Pixel, Resolution and Framebuffer
Pixel, resolution and framebuffer are frequently used terminologies in computer graphics. Let us understand them one by one.
The pixel is the smallest addressable unit of an image. It is also known as pel or picture element. Real-world objects are continuous in nature and hence they have infinite samples. When they are converted into an image and displayed on the monitor screen, only finite samples are taken into consideration. Ultimately, the object on the computer screen is a collection of pixels.
Like the digital image, the monitor screen is also divided into a grid, consisting n rows and m columns. Each cell on this grid is also referred to as a pixel. Each grey/black cell in the figure corresponds to one pixel.
On zooming in the image, we can get a better idea of the pixel. Each square in the Figure represents one pixel.
For a grayscale image, pixel value varies from 0 to 255, where 0 represents black colour and 255 represents white colour. In between range represents the grey shades with varying intensities.
For a colour image, each pixel is a triplet of colour (R, G, B) consisting of proportions of red, green and blue colour. The mixture of these three components determines the final colour of the pixel on the monitor screen. The value of each component varies from 0 to 255, resulting in 255 x 255 x 255 = approximately 17 million different shades of colour.

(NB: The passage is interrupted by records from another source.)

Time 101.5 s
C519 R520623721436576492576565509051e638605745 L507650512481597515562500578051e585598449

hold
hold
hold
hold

The maximum number of pixels that can be displayed without overlap on the monitor screen is called screen resolution. The typical resolution on high-quality systems is 1280 by 1024. Such high-resolution systems are often referred to as
Images on the monitor screen are described by their resolution. An image with a resolution 800 x 600 means that the image has 800 pixels in each row and 600 pixels in each column. Image contains total
800 x 600 = 4, 80, 000 pixels.
As resolution decreases, fewer samples will be captured and image quality gets poor. Images with resolutions 256 x 256, 64 x 64 and 16 x 16 are shown in the below figure.

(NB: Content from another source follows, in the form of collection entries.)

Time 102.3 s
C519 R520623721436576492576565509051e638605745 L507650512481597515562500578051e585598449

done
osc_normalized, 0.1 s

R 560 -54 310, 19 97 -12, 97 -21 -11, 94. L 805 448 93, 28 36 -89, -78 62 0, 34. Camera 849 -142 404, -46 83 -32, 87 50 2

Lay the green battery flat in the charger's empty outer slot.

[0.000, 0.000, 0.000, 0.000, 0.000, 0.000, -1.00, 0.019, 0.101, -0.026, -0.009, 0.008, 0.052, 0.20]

We can consider the screen picture as a two-dimensional grid of pixels. The raster system displays the picture by drawing pixels in a row by row from left to right. Picture definition is stored in a memory called the refresh buffer or frame buffer.
The scene to be displayed is first loaded into the frame buffer in the form of intensity values. Ideally, the size of the frame buffer is the same as the screen resolution. The intensity value from the top left location of the frame buffer is retrieved and painted at a top left location on the screen. The second pixel of the same row is painted soon after that and this process continues.
Frame buffers in raster display store individual pixels of the scene, whereas in the case of random scan display, frame buffers store commands for drawing the scene.
Suppose a system has a resolution of 1280 x 1280 and it supports 24 bits per pixel. The memory requirement for the frame buffer is :
Number of pixel = 1280 x 1280 = 16, 38, 400
Number of bits = Number of pixels x Number of bits/pixel
= 16, 38, 400 x 24
= 3, 93, 21, 600 bits
= 39321600/8 = 49,15,200 Bytes (∵ 1 Byte = 8 bits)
= 49,15,200/1024 = 4800 KB (∵ 1 KB = 1024 Bytes)
= 4800/1024 = 4.69 MB (∵ 1 MB = 1024 KB)
Thus, the system having a screen resolution of 1280 x 1280 and supporting 24 bits per pixel requires 4.69 MB of memory for the frame buffer.
The frame buffer is known as a bitmap if it uses one bit per pixel. It is known as a pixmap if it uses multiple bits per pixel. A bitmap is used in a bi-level system while a pixmap is used in a system supporting multiple colors.
Sometimes additional alpha channel is retained to adjust the transparency of the pixel.